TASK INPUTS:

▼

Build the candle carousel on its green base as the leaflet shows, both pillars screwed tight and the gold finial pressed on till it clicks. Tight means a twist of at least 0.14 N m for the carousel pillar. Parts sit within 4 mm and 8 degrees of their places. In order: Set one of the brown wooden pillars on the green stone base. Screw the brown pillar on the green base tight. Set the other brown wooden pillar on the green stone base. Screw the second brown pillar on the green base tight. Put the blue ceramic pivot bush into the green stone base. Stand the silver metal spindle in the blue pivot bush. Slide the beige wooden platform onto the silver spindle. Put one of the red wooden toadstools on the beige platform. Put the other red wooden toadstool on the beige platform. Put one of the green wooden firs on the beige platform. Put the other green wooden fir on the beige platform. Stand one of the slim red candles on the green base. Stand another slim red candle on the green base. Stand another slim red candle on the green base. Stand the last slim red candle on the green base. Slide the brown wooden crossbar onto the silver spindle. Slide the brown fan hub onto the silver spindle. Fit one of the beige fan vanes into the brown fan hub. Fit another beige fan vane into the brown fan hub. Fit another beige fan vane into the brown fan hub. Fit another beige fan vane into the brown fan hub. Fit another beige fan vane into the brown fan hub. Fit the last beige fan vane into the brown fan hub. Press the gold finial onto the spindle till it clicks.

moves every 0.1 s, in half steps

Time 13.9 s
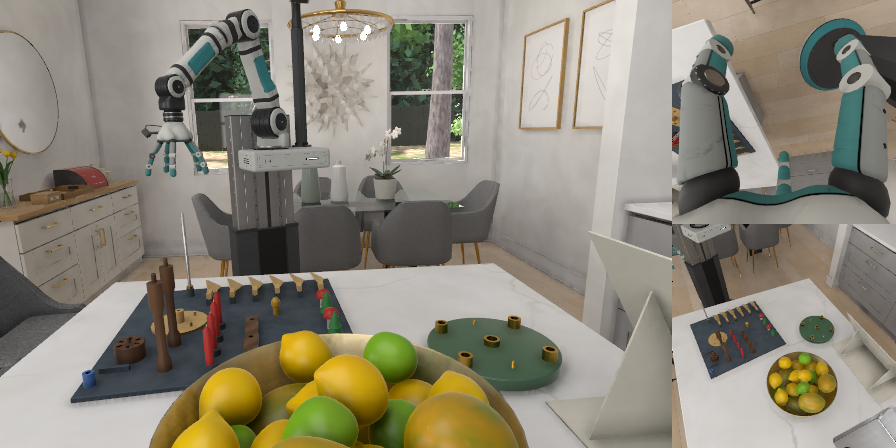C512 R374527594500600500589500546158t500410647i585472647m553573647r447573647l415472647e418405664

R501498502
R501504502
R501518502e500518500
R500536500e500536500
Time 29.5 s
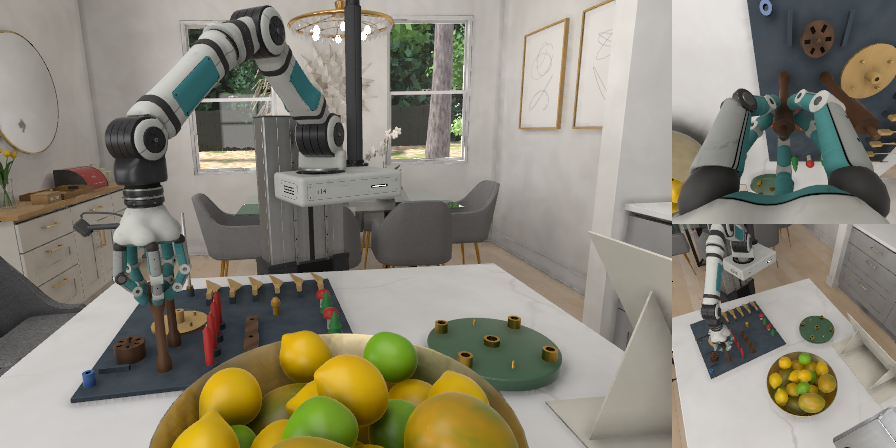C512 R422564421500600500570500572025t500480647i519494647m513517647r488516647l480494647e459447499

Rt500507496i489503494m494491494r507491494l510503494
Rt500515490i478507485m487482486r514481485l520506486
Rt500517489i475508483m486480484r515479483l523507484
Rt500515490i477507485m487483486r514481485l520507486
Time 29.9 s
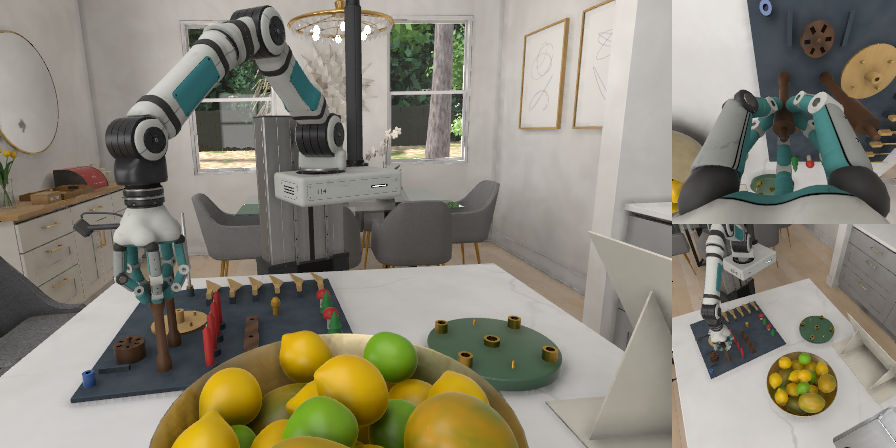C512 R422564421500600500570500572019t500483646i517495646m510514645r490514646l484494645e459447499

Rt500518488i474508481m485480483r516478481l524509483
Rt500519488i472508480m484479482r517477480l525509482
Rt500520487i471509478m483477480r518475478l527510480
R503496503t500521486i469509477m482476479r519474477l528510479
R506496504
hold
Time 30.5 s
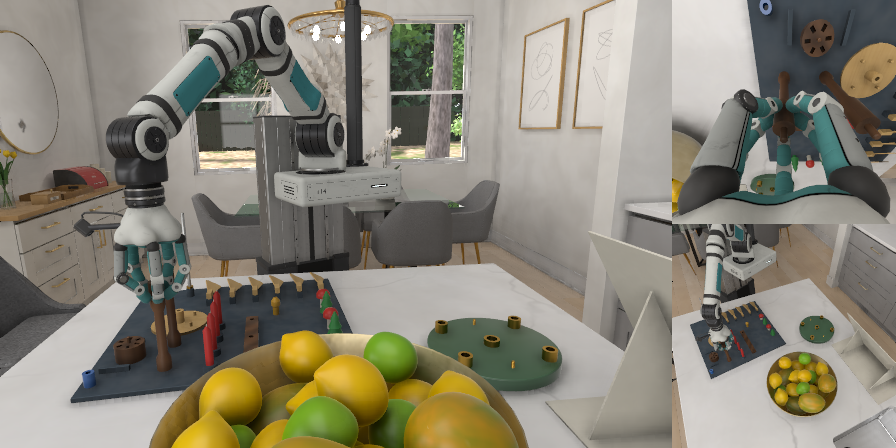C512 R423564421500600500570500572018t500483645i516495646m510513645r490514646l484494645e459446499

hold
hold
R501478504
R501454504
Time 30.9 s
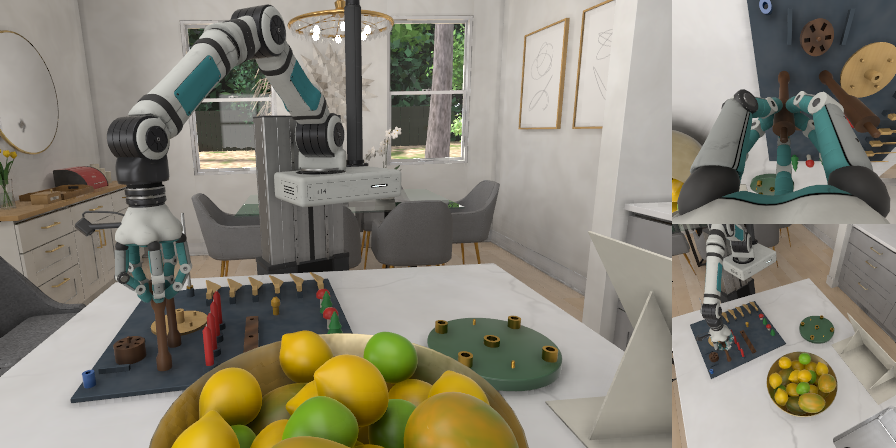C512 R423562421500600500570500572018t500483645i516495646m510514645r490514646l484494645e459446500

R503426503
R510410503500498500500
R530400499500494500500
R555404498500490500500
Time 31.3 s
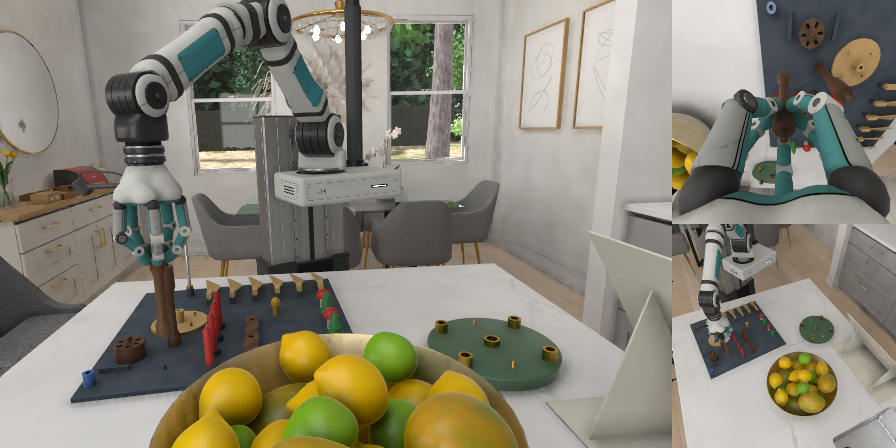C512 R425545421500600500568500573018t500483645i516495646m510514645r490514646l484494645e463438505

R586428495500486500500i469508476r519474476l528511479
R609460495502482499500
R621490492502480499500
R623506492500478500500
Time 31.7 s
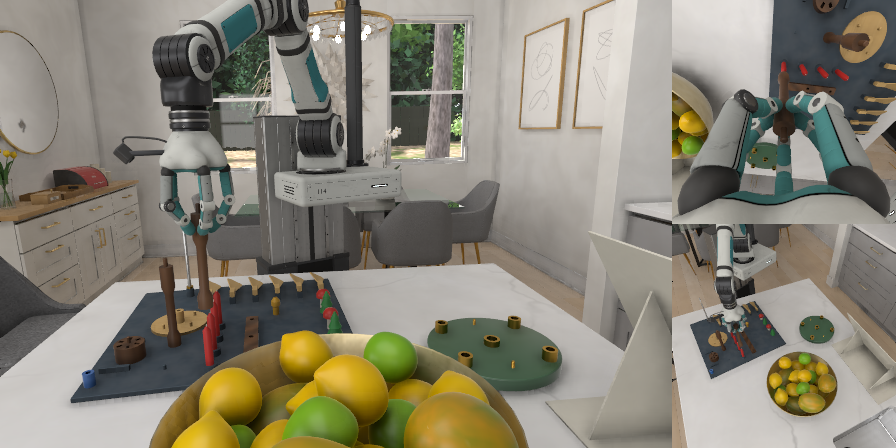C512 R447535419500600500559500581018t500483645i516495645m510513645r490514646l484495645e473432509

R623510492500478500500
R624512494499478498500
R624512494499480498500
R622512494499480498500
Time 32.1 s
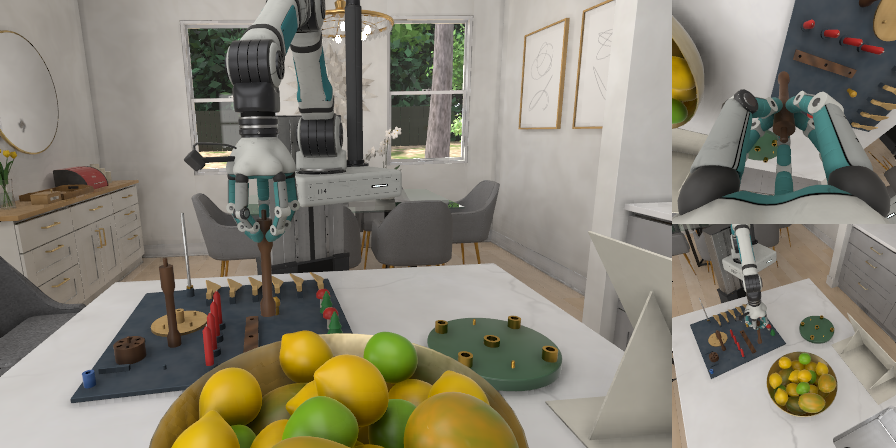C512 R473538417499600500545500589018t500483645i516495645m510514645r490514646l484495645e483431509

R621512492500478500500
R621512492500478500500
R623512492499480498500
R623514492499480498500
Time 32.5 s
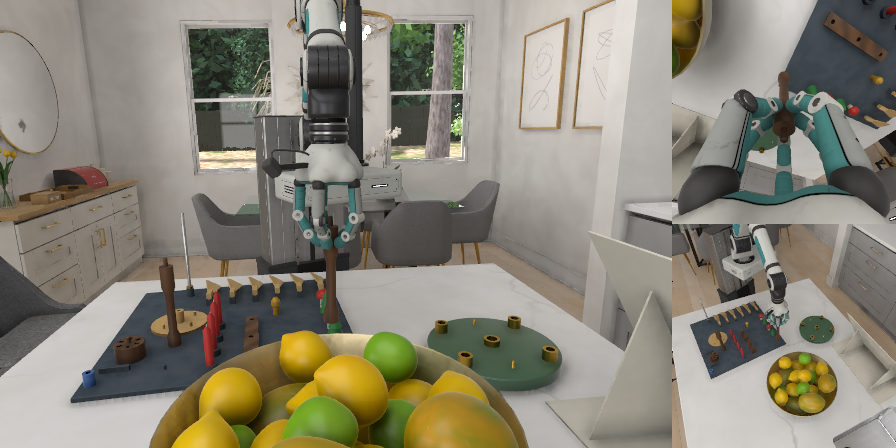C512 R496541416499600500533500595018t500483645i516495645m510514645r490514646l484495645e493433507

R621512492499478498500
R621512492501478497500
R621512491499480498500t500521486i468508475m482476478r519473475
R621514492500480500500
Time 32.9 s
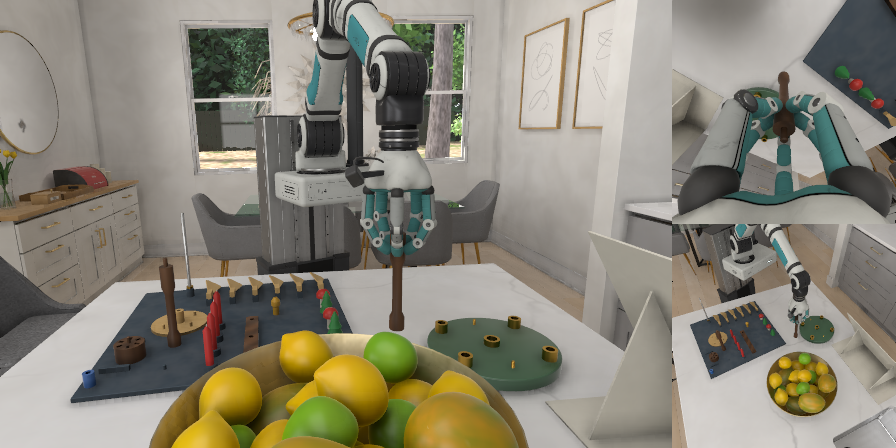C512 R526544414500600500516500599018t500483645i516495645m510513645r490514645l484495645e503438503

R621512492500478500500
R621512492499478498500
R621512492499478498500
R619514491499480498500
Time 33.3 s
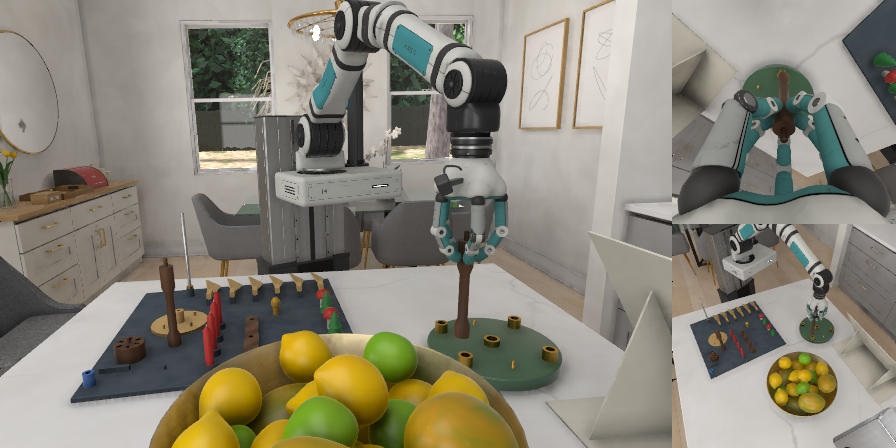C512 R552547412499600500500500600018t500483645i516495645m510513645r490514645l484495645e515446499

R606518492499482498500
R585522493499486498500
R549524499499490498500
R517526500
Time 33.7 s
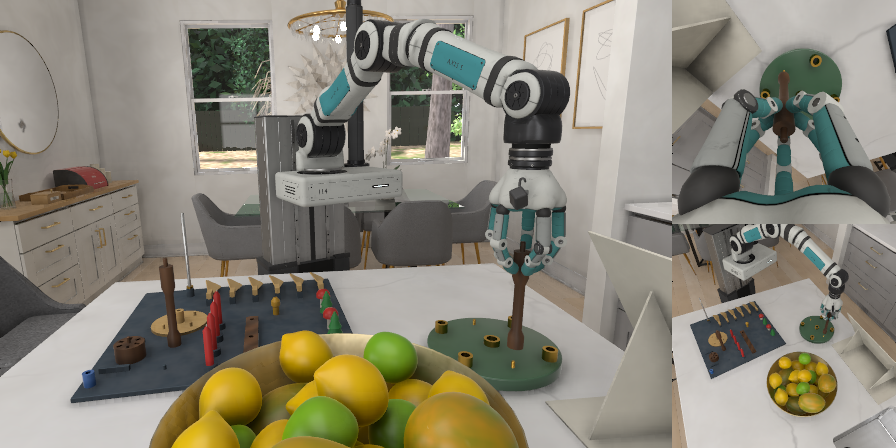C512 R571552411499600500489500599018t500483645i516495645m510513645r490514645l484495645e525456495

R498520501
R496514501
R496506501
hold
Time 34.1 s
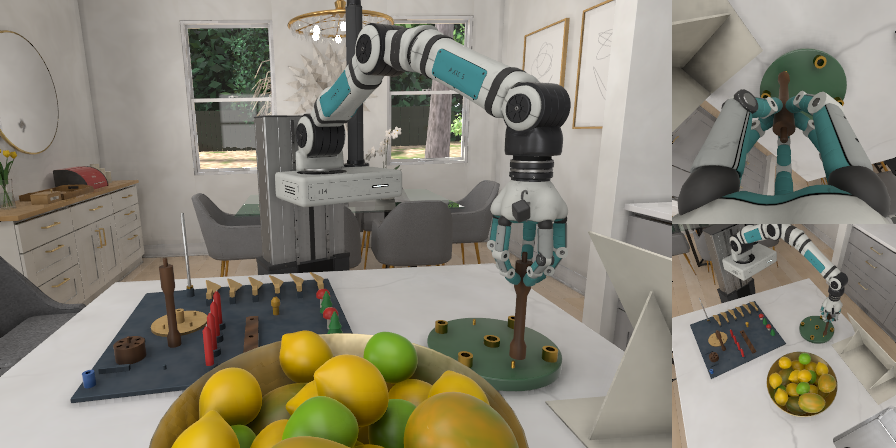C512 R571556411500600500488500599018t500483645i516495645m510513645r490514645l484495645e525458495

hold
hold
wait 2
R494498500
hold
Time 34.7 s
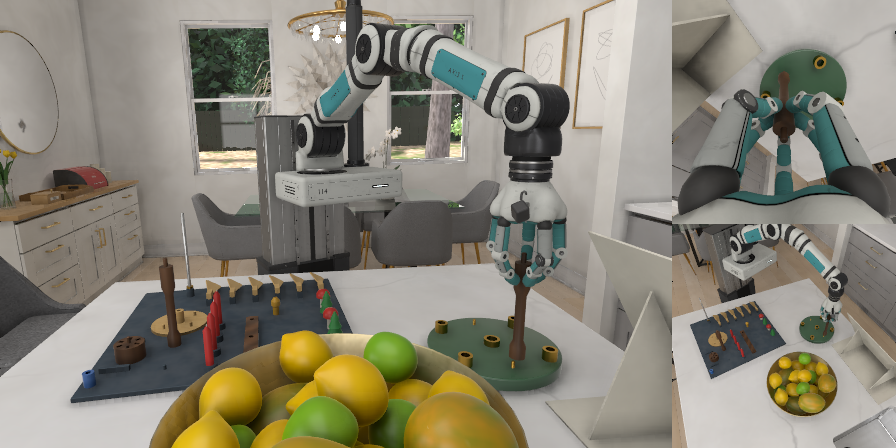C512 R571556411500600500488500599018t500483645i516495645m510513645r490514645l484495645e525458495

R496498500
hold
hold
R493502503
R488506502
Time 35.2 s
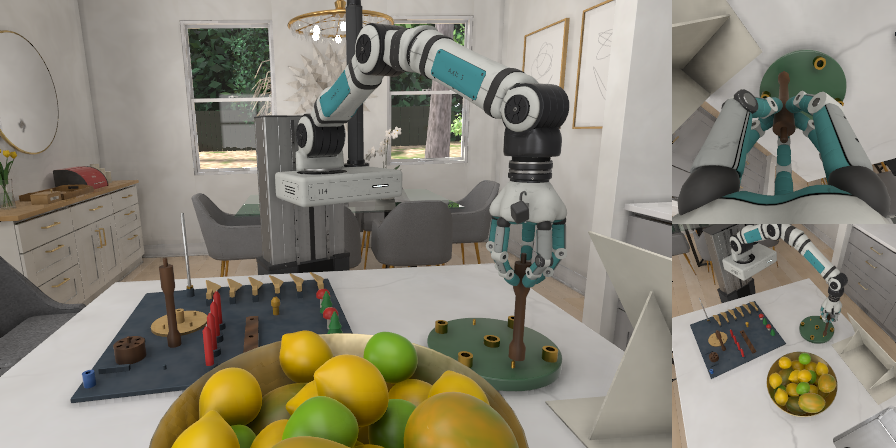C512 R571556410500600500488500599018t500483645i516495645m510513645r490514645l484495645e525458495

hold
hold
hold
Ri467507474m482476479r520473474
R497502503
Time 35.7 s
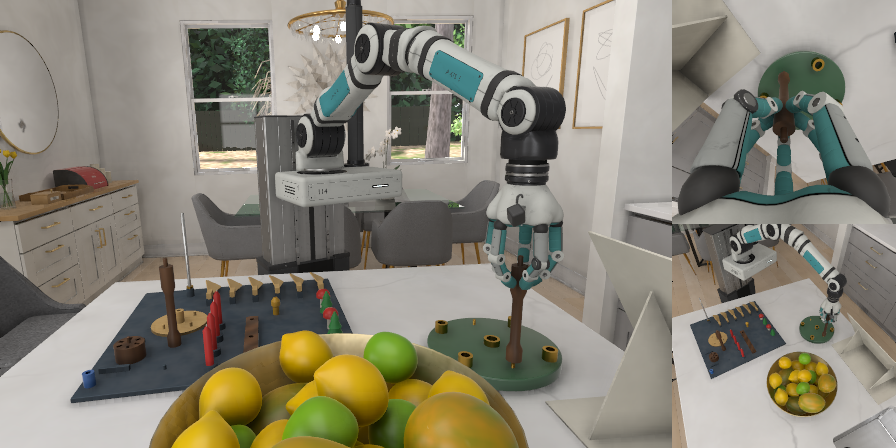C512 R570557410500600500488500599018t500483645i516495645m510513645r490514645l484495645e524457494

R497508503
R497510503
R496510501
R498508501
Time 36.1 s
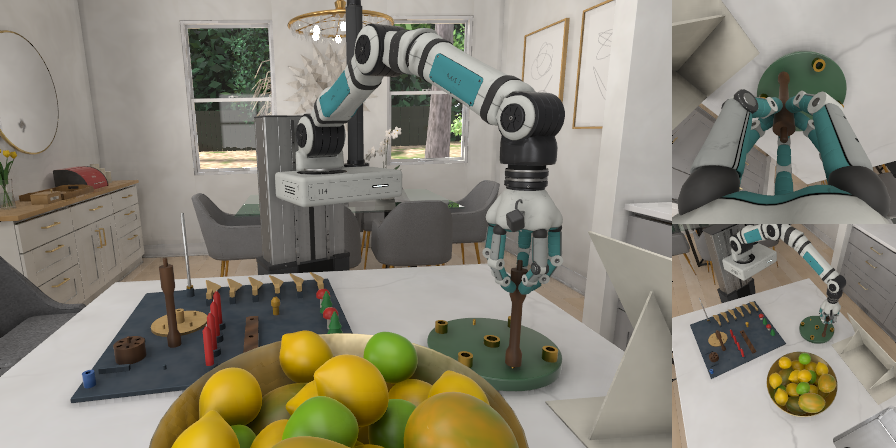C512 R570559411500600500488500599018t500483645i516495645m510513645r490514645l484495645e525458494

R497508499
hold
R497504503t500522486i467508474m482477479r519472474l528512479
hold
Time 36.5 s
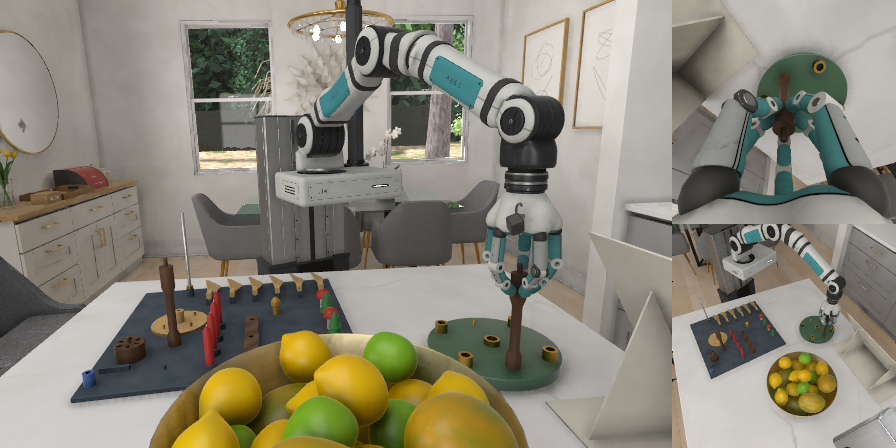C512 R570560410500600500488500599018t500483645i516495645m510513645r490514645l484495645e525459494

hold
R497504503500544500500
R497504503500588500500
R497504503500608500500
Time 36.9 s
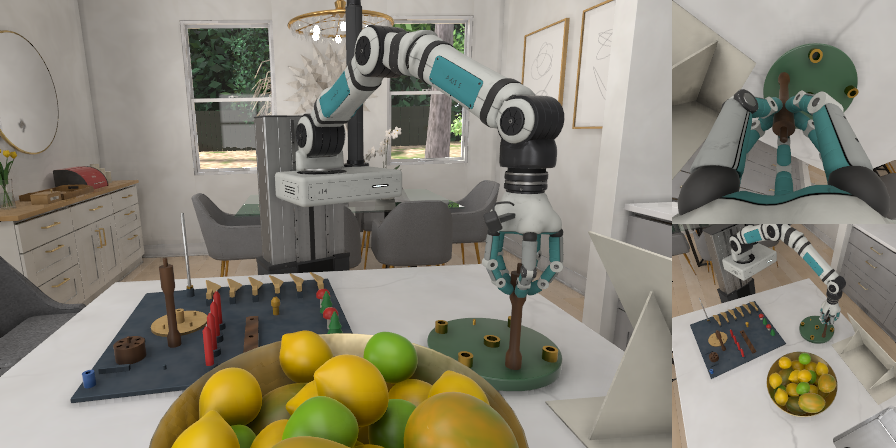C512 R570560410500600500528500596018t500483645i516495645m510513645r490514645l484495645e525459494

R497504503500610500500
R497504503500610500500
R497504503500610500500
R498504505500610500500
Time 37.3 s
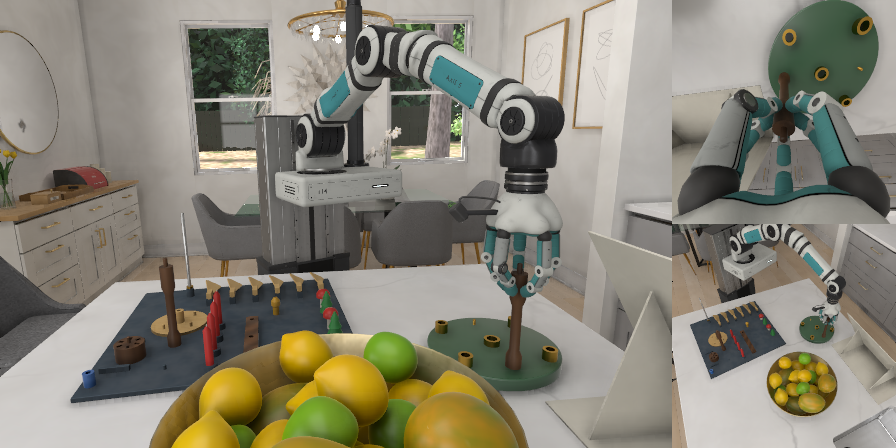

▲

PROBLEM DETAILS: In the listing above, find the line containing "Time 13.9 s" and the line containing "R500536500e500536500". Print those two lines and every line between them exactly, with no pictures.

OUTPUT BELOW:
Time 13.9 s
C512 R374527594500600500589500546158t500410647i585472647m553573647r447573647l415472647e418405664

R501498502
R501504502
R501518502e500518500
R500536500e500536500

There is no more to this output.